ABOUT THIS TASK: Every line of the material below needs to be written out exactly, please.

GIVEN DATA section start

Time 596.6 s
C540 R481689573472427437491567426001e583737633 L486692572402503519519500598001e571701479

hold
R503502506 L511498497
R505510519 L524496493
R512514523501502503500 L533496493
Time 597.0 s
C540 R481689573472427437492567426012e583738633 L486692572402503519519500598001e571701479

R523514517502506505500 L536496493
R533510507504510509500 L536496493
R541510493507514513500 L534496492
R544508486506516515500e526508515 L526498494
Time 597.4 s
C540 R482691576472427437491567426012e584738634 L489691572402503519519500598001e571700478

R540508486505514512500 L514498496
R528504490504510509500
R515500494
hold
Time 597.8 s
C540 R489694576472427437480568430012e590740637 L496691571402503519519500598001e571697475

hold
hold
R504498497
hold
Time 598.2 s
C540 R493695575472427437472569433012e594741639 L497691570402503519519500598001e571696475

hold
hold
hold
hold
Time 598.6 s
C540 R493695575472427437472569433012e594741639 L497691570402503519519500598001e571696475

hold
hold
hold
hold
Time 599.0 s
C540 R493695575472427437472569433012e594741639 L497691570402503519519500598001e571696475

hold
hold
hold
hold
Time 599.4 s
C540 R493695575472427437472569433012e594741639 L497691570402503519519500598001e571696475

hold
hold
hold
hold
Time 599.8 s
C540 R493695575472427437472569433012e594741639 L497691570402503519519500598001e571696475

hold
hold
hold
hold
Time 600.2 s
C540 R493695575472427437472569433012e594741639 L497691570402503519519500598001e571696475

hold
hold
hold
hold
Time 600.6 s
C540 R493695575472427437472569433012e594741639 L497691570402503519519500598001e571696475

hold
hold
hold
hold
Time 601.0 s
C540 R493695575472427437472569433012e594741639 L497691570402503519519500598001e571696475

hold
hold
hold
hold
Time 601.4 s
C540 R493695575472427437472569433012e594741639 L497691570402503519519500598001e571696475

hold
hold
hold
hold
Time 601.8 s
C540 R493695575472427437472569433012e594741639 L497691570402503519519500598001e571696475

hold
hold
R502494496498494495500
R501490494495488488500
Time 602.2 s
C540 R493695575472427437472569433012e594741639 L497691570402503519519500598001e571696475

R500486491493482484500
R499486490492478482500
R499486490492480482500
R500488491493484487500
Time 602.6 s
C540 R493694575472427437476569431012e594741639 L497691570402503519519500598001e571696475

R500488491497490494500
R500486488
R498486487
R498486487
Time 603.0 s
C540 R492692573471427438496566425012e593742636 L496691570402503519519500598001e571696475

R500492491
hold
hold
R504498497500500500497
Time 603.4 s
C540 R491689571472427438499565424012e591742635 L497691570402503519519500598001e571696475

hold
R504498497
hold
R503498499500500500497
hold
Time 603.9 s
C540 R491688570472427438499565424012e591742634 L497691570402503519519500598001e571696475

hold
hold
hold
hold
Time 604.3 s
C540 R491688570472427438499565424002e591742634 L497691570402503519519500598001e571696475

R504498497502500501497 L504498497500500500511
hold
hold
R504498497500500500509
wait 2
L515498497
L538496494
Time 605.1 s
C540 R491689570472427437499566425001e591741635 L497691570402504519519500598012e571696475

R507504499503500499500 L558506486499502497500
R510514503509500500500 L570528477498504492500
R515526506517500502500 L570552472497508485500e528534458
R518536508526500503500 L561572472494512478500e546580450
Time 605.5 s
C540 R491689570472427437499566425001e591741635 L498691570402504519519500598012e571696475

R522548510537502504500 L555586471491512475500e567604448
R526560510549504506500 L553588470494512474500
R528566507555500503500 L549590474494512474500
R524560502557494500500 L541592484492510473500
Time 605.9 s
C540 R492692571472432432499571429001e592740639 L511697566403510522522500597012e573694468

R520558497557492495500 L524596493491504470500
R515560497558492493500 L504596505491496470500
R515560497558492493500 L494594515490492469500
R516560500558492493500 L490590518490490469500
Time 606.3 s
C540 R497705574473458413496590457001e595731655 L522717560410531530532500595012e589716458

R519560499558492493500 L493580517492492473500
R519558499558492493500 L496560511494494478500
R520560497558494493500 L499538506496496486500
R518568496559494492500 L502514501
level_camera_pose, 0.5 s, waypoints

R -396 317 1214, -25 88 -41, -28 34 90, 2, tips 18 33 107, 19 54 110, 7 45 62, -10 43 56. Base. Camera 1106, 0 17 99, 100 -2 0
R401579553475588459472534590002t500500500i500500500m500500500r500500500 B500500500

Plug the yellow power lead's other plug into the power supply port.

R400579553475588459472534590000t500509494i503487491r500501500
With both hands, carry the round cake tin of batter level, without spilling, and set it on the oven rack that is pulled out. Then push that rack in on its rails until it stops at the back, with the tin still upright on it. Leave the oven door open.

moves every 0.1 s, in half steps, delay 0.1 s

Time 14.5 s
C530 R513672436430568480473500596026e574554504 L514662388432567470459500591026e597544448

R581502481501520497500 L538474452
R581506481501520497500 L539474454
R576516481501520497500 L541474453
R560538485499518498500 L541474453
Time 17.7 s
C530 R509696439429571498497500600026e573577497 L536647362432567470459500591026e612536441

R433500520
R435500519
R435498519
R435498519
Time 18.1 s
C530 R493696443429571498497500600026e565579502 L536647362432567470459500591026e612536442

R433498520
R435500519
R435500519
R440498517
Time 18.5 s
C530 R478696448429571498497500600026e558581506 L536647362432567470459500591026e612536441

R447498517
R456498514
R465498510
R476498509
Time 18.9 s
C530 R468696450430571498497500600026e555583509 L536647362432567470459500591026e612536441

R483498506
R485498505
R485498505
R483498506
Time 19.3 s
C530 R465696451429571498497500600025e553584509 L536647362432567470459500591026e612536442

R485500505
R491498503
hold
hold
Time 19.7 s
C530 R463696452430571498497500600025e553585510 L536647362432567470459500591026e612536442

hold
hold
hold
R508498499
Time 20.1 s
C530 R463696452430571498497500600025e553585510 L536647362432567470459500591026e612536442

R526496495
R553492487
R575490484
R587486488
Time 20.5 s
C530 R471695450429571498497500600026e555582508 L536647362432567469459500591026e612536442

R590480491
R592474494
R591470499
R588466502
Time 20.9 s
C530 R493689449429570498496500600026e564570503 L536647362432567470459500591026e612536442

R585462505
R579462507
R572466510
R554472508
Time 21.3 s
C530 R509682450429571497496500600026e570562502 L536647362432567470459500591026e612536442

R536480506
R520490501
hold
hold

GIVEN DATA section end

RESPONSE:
Time 596.6 s
C540 R481689573472427437491567426001e583737633 L486692572402503519519500598001e571701479

hold
R503502506 L511498497
R505510519 L524496493
R512514523501502503500 L533496493
Time 597.0 s
C540 R481689573472427437492567426012e583738633 L486692572402503519519500598001e571701479

R523514517502506505500 L536496493
R533510507504510509500 L536496493
R541510493507514513500 L534496492
R544508486506516515500e526508515 L526498494
Time 597.4 s
C540 R482691576472427437491567426012e584738634 L489691572402503519519500598001e571700478

R540508486505514512500 L514498496
R528504490504510509500
R515500494
hold
Time 597.8 s
C540 R489694576472427437480568430012e590740637 L496691571402503519519500598001e571697475

hold
hold
R504498497
hold
Time 598.2 s
C540 R493695575472427437472569433012e594741639 L497691570402503519519500598001e571696475

hold
hold
hold
hold
Time 598.6 s
C540 R493695575472427437472569433012e594741639 L497691570402503519519500598001e571696475

hold
hold
hold
hold
Time 599.0 s
C540 R493695575472427437472569433012e594741639 L497691570402503519519500598001e571696475

hold
hold
hold
hold
Time 599.4 s
C540 R493695575472427437472569433012e594741639 L497691570402503519519500598001e571696475

hold
hold
hold
hold
Time 599.8 s
C540 R493695575472427437472569433012e594741639 L497691570402503519519500598001e571696475

hold
hold
hold
hold
Time 600.2 s
C540 R493695575472427437472569433012e594741639 L497691570402503519519500598001e571696475

hold
hold
hold
hold
Time 600.6 s
C540 R493695575472427437472569433012e594741639 L497691570402503519519500598001e571696475

hold
hold
hold
hold
Time 601.0 s
C540 R493695575472427437472569433012e594741639 L497691570402503519519500598001e571696475

hold
hold
hold
hold
Time 601.4 s
C540 R493695575472427437472569433012e594741639 L497691570402503519519500598001e571696475

hold
hold
hold
hold
Time 601.8 s
C540 R493695575472427437472569433012e594741639 L497691570402503519519500598001e571696475

hold
hold
R502494496498494495500
R501490494495488488500
Time 602.2 s
C540 R493695575472427437472569433012e594741639 L497691570402503519519500598001e571696475

R500486491493482484500
R499486490492478482500
R499486490492480482500
R500488491493484487500
Time 602.6 s
C540 R493694575472427437476569431012e594741639 L497691570402503519519500598001e571696475

R500488491497490494500
R500486488
R498486487
R498486487
Time 603.0 s
C540 R492692573471427438496566425012e593742636 L496691570402503519519500598001e571696475

R500492491
hold
hold
R504498497500500500497
Time 603.4 s
C540 R491689571472427438499565424012e591742635 L497691570402503519519500598001e571696475

hold
R504498497
hold
R503498499500500500497
hold
Time 603.9 s
C540 R491688570472427438499565424012e591742634 L497691570402503519519500598001e571696475

hold
hold
hold
hold
Time 604.3 s
C540 R491688570472427438499565424002e591742634 L497691570402503519519500598001e571696475

R504498497502500501497 L504498497500500500511
hold
hold
R504498497500500500509
wait 2
L515498497
L538496494
Time 605.1 s
C540 R491689570472427437499566425001e591741635 L497691570402504519519500598012e571696475

R507504499503500499500 L558506486499502497500
R510514503509500500500 L570528477498504492500
R515526506517500502500 L570552472497508485500e528534458
R518536508526500503500 L561572472494512478500e546580450
Time 605.5 s
C540 R491689570472427437499566425001e591741635 L498691570402504519519500598012e571696475

R522548510537502504500 L555586471491512475500e567604448
R526560510549504506500 L553588470494512474500
R528566507555500503500 L549590474494512474500
R524560502557494500500 L541592484492510473500
Time 605.9 s
C540 R492692571472432432499571429001e592740639 L511697566403510522522500597012e573694468

R520558497557492495500 L524596493491504470500
R515560497558492493500 L504596505491496470500
R515560497558492493500 L494594515490492469500
R516560500558492493500 L490590518490490469500
Time 606.3 s
C540 R497705574473458413496590457001e595731655 L522717560410531530532500595012e589716458

R519560499558492493500 L493580517492492473500
R519558499558492493500 L496560511494494478500
R520560497558494493500 L499538506496496486500
R518568496559494492500 L502514501
level_camera_pose, 0.5 s, waypoints

R -396 317 1214, -25 88 -41, -28 34 90, 2, tips 18 33 107, 19 54 110, 7 45 62, -10 43 56. Base. Camera 1106, 0 17 99, 100 -2 0
R401579553475588459472534590002t500500500i500500500m500500500r500500500 B500500500

Plug the yellow power lead's other plug into the power supply port.

R400579553475588459472534590000t500509494i503487491r500501500
With both hands, carry the round cake tin of batter level, without spilling, and set it on the oven rack that is pulled out. Then push that rack in on its rails until it stops at the back, with the tin still upright on it. Leave the oven door open.

moves every 0.1 s, in half steps, delay 0.1 s

Time 14.5 s
C530 R513672436430568480473500596026e574554504 L514662388432567470459500591026e597544448

R581502481501520497500 L538474452
R581506481501520497500 L539474454
R576516481501520497500 L541474453
R560538485499518498500 L541474453
Time 17.7 s
C530 R509696439429571498497500600026e573577497 L536647362432567470459500591026e612536441

R433500520
R435500519
R435498519
R435498519
Time 18.1 s
C530 R493696443429571498497500600026e565579502 L536647362432567470459500591026e612536442

R433498520
R435500519
R435500519
R440498517
Time 18.5 s
C530 R478696448429571498497500600026e558581506 L536647362432567470459500591026e612536441

R447498517
R456498514
R465498510
R476498509
Time 18.9 s
C530 R468696450430571498497500600026e555583509 L536647362432567470459500591026e612536441

R483498506
R485498505
R485498505
R483498506
Time 19.3 s
C530 R465696451429571498497500600025e553584509 L536647362432567470459500591026e612536442

R485500505
R491498503
hold
hold
Time 19.7 s
C530 R463696452430571498497500600025e553585510 L536647362432567470459500591026e612536442

hold
hold
hold
R508498499
Time 20.1 s
C530 R463696452430571498497500600025e553585510 L536647362432567470459500591026e612536442

R526496495
R553492487
R575490484
R587486488
Time 20.5 s
C530 R471695450429571498497500600026e555582508 L536647362432567469459500591026e612536442

R590480491
R592474494
R591470499
R588466502
Time 20.9 s
C530 R493689449429570498496500600026e564570503 L536647362432567470459500591026e612536442

R585462505
R579462507
R572466510
R554472508
Time 21.3 s
C530 R509682450429571497496500600026e570562502 L536647362432567470459500591026e612536442

R536480506
R520490501
hold
hold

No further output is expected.